Cramping. Lightheadedness. Mood swings. Mood disorders. These Pre-menstrual Syndrome (PMS) symptoms are well recognised, most likely because more than 90% of women have at least one symptom prior to their monthly cycle. However, for some women, the symptoms extend beyond slight pain and a sense of being odd.
Premenstrual dysphoric disorder (PMDD), a severe, frequently debilitating prolongation of PMS, affects three to five per cent of menstruating women. What makes it unique? Women with PMDD often have at least one noticeable emotional and behavioural symptom, according to the Mayo Clinic:
- Despair or hopelessness
- Anxiety or stress
- Extreme irritability
- Excessive irritation or anger
While menstruation is commonly thought to be a purely physical event, PMS and the more acute PMDD demonstrate that your monthly periods can have an influence on your mental health. This is why…
According to research, PMDD is linked to reduced levels of serotonin, a neurotransmitter in the brain that aids in the transmission of nerve messages. Because serotonin regulates mood, sleep, and pain, changes in serotonin levels can contribute to PMDD systems.

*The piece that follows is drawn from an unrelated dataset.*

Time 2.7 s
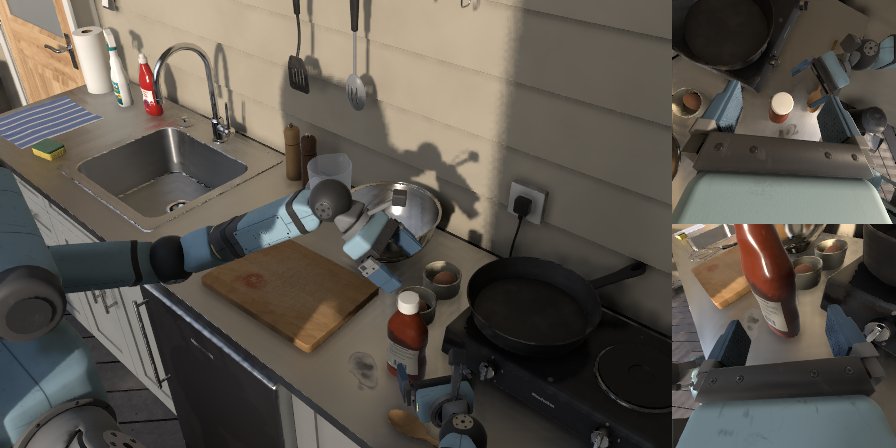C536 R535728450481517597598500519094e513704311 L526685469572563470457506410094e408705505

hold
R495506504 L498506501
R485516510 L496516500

While both PMS and PMDD are associated with underlying sadness and anxiety, the hormonal changes that accompany a menstrual cycle can exacerbate the symptoms of mood disorders.

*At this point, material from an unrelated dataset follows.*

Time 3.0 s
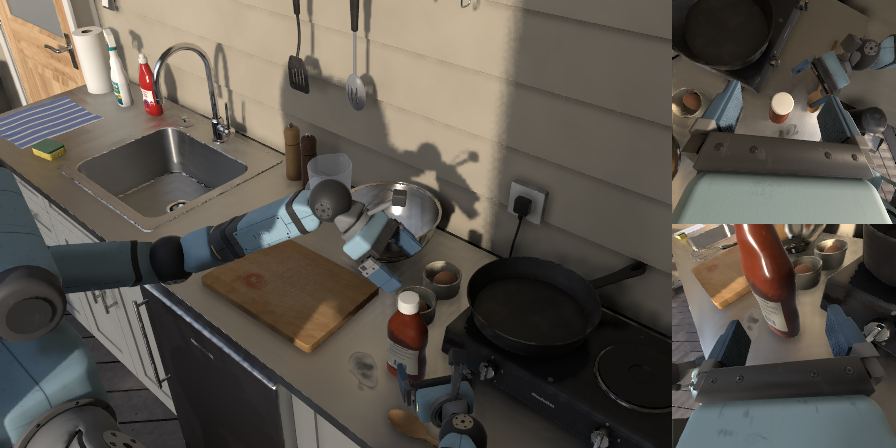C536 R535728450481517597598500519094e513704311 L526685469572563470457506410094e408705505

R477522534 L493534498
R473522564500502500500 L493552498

This means that women who suffer from PMDD face the dangers of significant depression, such as an increased risk of suicide during the two weeks they are affected. Women who have a personal or family history of mood disorders, such as severe depression or postpartum depression, are more likely to develop PMDD in the first place. However, unlike acute depression, PMDD symptoms subside or disappear around the onset of your period.
The opposite consequence is also true. Mental health issues, in general, can cause or exacerbate period troubles. According to research, women who have an anxiety condition or a drug use problem are more likely to have shorter menstrual periods. Irregular menstrual cycles have also been related to eating problems and depression, and women with bipolar illness are twice as likely to have irregular menstrual cycles.
Stress, a history of interpersonal trauma, seasonal changes, and socio-cultural factors can all have an influence on PMDD development. It is uncertain if PMDD is inherited, but PMS symptoms are 30 to 80 per cent of women who suffer from PMS report that other women in their family also suffer from the condition.
A big majority of women seeking therapy for PMDD (40%) really have underlying mood disorders, so it’s critical to have a thorough examination to ensure you get the best care.